1. We now describe how the asymptotics of the Green’s function of the stationary diffraction problem is structured in the case of an arbitrary polygon \(S\). Suppose first that the source \(a\) and the observation point \(x\) do not lie in the zone of direct visibility or on the extension of any side of \(S\) (on the boundary of shadow and light). We construct all possible optical paths connecting \(a\) and \(x\). It turns out that to each optical path there corresponds its own contribution to the asymptotics of the Green’s function, beginning with terms of order \(k^{1/2-3n/2}\), where \(n\) is the number

internal vertices of an optical path. We call an optical path a broken line whose first segment joins the source \(a\) with one of the vertices of \(S\), having no more common points with \(S\); whose last segment joins the observation point \(x\) with one of the vertices of \(S\), also having no more common points with \(S\); and whose internal segments coincide with sides of \(S\). For example, in the situation shown in Fig. 2, there are no optical paths with fewer than three internal vertices; there is a unique optical path \(aABCx\) with three internal vertices, and two optical paths \(aABABCx\) and \(aABCBCx\) with five internal vertices.
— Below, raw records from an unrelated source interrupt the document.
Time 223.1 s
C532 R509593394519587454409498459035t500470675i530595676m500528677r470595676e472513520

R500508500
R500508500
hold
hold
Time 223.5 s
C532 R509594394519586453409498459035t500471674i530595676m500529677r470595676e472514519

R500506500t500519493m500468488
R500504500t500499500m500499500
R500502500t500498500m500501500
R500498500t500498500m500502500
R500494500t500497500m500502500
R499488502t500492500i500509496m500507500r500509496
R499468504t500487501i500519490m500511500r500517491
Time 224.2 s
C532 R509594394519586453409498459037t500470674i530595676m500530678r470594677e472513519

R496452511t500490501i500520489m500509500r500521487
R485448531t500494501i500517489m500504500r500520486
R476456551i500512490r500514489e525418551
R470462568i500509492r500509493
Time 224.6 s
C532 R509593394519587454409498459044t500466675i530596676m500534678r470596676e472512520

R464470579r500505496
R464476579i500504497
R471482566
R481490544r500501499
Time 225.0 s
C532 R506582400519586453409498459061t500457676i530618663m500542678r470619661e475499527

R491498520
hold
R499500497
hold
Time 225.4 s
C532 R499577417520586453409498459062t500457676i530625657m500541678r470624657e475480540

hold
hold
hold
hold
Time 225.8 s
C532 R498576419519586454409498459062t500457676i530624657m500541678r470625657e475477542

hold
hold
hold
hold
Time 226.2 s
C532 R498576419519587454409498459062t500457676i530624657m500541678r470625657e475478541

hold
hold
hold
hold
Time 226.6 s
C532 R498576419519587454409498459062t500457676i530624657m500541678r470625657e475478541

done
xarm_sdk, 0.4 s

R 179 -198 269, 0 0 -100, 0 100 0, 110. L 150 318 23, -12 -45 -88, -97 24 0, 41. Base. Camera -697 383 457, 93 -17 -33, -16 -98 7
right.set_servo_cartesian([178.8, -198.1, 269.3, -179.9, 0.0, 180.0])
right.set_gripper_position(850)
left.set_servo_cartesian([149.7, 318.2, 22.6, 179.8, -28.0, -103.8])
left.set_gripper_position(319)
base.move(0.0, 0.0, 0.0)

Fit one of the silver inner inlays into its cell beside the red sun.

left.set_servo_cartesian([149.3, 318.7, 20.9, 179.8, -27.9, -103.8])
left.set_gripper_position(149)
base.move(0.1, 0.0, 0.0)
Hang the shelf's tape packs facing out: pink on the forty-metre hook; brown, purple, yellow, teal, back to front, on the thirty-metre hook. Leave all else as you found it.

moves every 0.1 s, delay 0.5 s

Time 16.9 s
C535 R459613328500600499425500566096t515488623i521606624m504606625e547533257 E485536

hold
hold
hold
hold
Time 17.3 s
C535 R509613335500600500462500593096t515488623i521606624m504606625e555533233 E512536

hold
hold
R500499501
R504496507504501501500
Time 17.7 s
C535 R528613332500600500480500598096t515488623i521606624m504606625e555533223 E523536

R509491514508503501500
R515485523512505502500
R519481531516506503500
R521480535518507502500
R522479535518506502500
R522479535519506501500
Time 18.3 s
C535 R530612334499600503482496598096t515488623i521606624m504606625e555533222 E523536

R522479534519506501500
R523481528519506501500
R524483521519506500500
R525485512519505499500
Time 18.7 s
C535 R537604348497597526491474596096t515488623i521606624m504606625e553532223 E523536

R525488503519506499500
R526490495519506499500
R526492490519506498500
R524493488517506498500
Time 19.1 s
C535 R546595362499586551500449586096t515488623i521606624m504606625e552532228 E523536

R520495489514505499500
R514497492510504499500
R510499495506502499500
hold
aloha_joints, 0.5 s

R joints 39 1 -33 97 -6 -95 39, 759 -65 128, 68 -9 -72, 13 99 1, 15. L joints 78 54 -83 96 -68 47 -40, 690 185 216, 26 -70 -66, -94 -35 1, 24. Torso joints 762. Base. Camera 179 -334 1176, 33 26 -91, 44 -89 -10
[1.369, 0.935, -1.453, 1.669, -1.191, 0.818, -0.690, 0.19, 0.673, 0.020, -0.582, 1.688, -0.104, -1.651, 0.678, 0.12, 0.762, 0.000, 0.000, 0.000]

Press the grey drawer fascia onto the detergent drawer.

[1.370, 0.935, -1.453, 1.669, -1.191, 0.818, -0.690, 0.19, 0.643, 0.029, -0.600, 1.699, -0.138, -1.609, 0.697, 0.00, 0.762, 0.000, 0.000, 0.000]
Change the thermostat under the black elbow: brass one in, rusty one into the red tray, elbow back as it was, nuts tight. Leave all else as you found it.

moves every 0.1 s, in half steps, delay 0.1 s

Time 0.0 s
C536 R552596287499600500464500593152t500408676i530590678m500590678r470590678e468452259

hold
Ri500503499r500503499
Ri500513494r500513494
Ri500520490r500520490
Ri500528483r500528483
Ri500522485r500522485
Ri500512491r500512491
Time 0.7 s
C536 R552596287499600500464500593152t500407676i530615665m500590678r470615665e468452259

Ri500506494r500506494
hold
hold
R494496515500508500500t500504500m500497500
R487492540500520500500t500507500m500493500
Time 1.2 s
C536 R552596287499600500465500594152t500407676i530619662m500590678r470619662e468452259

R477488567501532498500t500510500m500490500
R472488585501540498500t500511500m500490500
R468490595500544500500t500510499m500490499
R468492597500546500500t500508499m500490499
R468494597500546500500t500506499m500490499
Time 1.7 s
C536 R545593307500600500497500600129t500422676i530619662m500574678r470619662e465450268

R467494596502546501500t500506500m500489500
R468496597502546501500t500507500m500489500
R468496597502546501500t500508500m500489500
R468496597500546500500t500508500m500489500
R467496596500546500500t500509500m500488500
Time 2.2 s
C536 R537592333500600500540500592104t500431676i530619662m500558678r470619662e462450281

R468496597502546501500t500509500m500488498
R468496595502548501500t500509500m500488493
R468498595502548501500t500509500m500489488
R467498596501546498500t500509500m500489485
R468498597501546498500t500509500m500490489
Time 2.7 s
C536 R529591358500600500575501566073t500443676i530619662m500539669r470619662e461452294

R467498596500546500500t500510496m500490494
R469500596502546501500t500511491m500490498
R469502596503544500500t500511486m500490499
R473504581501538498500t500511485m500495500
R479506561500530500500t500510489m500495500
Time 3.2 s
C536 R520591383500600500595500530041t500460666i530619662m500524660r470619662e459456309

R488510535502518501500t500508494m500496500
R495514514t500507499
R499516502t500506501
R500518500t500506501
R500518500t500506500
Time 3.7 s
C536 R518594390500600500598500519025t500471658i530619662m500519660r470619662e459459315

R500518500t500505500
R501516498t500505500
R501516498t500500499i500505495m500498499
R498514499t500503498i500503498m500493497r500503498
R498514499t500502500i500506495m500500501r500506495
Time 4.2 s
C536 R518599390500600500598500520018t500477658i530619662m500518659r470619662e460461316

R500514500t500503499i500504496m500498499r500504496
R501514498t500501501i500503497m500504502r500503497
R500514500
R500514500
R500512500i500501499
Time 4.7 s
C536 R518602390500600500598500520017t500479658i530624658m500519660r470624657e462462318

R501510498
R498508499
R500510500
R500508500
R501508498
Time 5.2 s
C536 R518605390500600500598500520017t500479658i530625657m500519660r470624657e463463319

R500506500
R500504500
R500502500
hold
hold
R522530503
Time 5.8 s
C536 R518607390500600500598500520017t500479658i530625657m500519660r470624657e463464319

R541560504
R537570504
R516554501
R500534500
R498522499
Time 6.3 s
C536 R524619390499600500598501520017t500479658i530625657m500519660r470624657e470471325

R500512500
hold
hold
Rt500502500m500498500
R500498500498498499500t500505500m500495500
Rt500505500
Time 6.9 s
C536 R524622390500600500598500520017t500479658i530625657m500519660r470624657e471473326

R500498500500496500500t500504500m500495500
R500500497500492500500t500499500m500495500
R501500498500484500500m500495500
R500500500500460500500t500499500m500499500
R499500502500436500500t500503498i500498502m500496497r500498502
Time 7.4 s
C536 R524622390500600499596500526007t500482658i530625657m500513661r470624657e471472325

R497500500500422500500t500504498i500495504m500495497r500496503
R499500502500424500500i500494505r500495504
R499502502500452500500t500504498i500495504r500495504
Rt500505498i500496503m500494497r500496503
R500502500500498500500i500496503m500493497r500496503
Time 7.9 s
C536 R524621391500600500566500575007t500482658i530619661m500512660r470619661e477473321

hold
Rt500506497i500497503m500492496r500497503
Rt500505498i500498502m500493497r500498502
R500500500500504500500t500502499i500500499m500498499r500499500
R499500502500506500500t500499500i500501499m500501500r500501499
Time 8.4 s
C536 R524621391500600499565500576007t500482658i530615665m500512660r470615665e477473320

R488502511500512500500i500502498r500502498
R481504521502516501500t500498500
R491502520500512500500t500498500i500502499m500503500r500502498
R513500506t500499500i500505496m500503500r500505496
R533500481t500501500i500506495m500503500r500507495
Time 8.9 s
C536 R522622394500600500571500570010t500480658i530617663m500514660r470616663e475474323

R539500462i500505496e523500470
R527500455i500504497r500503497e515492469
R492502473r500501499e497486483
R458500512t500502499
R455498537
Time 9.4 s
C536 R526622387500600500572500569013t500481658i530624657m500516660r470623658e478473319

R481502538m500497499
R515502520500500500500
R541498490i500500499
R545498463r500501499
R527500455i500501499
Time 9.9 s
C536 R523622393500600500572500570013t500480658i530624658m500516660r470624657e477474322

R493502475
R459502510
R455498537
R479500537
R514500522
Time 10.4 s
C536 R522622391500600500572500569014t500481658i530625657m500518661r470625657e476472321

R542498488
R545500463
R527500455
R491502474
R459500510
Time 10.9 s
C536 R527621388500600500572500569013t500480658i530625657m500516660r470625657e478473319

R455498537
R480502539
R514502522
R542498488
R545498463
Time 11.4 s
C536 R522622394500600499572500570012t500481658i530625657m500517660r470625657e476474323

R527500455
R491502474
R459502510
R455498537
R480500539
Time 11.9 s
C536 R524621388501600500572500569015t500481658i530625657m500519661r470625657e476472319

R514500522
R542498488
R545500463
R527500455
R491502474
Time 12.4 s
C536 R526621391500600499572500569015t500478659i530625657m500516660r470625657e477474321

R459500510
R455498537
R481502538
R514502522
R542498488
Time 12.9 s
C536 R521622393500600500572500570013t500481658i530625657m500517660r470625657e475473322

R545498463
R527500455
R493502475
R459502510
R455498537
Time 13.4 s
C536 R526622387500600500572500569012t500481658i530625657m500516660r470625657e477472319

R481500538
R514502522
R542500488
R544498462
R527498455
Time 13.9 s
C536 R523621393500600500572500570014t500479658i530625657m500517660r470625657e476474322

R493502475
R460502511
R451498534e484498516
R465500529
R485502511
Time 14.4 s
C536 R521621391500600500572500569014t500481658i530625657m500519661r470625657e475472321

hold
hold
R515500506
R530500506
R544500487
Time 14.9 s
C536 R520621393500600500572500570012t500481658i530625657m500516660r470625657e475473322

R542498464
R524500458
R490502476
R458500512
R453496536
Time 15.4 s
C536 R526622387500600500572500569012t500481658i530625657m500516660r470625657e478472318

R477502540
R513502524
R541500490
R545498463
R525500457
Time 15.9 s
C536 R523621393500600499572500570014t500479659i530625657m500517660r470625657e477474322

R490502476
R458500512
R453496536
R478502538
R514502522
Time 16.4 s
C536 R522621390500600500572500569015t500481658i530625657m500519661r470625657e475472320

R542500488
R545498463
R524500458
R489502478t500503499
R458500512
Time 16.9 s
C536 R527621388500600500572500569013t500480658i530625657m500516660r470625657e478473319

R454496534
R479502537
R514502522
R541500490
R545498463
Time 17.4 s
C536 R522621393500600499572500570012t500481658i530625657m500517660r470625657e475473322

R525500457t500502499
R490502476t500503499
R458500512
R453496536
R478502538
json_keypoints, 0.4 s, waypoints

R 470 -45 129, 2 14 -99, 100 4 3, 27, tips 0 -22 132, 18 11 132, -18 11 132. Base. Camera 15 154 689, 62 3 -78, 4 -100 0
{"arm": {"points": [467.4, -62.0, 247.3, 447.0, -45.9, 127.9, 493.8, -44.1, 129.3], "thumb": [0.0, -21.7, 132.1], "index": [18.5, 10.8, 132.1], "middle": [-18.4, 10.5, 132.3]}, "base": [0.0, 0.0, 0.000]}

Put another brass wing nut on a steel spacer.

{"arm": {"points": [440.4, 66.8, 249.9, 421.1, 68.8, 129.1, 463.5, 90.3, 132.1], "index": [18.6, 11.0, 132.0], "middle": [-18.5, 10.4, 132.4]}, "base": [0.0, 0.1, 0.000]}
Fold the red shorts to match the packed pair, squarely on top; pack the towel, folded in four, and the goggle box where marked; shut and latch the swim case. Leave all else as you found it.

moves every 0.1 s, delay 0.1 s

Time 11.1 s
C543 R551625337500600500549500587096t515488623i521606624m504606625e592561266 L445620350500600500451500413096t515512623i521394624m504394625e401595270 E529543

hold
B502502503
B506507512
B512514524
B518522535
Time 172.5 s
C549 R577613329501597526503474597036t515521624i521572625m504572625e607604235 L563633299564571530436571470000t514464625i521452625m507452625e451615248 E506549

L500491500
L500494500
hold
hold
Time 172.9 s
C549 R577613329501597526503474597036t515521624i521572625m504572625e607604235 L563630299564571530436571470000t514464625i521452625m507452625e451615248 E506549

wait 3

If the source and the observation point are in the zone of direct visibility, then to the asymptotics obtained in this way one must add \(H_0^{(2)}(kr)\), where \(r\) is the distance between the points \(a\) and \(x\), i.e., the Green’s function for free space.

Finally, if the source or the observation point is near the extension of one of the sides of \(S\) (i.e., on the boundary between shadow and light for one of the optical paths), then for the contribution to the asymptotics corresponding to this optical path one can write an expression analogous to the Fresnel integral.

Let us note that when we are interested in the asymptotics of the Green’s function up to some fixed power of \(k\), we have to deal only with a finite number of optical paths.

An analogous result holds if the boundary condition on \(S\) has the form \(\partial u/\partial n = 0\). In this case the function \(H(\alpha+\varphi,\varphi_0,\Phi)\) (see (2)) has the form not of a difference, but of a sum of cotangents. In this case as well each optical path has its own contribution to the asymptotics, but it already begins with terms of the form \(k^{-1/2-n/2}\), where \(n\) is the number of internal vertices of the optical path.

References

1. G. I. Petrashen’, V. G. Nikolaev, D. P. Kouzov, Uch. zap. LGU, No. 246, 5 (1958).